The Murayama Disturbance Changed Asahi Shimbun — The Hirooka Regime and the Fixing of Its Left-Wing Line
Published on July 14, 2019.
Based on a dialogue between former Asahi Shimbun employees, this article records how left-wing forces returned within postwar Asahi, and how the 96-hour strike, Murayama’s direct rule, the Murayama disturbance, and the Hirooka regime led to the leftward shift of both the paper and its personnel system.
July 14, 2019
As a problem common to postwar companies, the more capable people had been lost in greater numbers in the war.
Therefore, even leftists who were returned to the field climbed the ladder of promotion one after another through their strength in controlling the workplace.
The following is a continuation of the previous chapter.
The Murayama Disturbance That Became a Turning Point.
Hongo: Rather, it was the era of “Shinobu and Nagai.”
So immediately after the end of the war, the left once took over, but that was overturned.
Those people returned to their original workplaces.
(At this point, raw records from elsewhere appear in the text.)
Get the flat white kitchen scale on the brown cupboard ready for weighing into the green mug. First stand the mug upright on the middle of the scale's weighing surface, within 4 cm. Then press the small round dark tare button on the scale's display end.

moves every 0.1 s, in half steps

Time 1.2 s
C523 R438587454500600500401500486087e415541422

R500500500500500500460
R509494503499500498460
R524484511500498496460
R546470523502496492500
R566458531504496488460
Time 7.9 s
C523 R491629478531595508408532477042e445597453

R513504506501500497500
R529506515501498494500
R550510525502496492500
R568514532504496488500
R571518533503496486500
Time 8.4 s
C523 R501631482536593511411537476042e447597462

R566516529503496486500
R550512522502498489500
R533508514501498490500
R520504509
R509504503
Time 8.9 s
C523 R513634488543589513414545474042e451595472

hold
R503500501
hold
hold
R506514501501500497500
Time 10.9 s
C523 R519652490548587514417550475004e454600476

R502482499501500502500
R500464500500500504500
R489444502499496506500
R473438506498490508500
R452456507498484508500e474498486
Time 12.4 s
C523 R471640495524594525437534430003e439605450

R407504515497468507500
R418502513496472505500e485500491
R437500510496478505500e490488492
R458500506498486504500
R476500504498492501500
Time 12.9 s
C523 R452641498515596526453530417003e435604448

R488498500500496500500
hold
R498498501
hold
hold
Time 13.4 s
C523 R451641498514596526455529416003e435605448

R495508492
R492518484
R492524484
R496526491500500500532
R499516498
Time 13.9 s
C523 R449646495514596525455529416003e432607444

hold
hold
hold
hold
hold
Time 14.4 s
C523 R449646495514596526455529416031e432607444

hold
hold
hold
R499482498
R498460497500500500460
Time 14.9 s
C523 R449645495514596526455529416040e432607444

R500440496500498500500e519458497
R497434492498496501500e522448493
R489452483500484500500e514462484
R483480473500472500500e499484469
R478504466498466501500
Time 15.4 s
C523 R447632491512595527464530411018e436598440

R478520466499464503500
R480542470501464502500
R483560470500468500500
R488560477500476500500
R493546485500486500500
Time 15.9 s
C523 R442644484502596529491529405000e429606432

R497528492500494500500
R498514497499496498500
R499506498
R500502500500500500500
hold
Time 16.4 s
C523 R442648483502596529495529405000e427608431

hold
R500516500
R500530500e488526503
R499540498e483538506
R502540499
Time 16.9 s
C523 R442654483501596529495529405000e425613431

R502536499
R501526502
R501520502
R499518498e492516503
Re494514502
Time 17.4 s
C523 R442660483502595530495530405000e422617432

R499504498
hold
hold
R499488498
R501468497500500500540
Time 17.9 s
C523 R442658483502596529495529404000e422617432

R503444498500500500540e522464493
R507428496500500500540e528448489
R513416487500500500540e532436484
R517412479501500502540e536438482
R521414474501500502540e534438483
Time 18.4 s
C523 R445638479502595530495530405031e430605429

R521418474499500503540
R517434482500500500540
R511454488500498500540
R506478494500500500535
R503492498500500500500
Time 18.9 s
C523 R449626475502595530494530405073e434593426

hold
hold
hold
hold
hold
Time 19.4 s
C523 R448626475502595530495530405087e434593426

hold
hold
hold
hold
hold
But you see, as a problem common to postwar companies, the more capable people had been lost in greater numbers in the war.
Therefore, even leftists who were returned to the field climbed the ladder of promotion one after another through their strength in controlling the workplace.
Ishikawa: That means Hirooka, Mori, and Watanabe Seiki, doesn’t it?
Hongo: Mori and Watanabe also rose from the workplace in that way.
And even if we call it the editorial bureau at the head office, there were very few people there at the time.
Then, at the end of 1959, there was the 96-hour strike, the “96 Strike.”
It was the year before the 1960 Anpo protests.
Around this time, the left once again began to run rampant inside the company.
In reality, from the beginning of the 1950s, the newspaper’s pages had shifted terribly far to the left.
The especially terrible Morioka bureau produced a prefectural edition so left-leaning that even inside the company it was called “Asahi Shimbun’s Akahata prefectural edition.”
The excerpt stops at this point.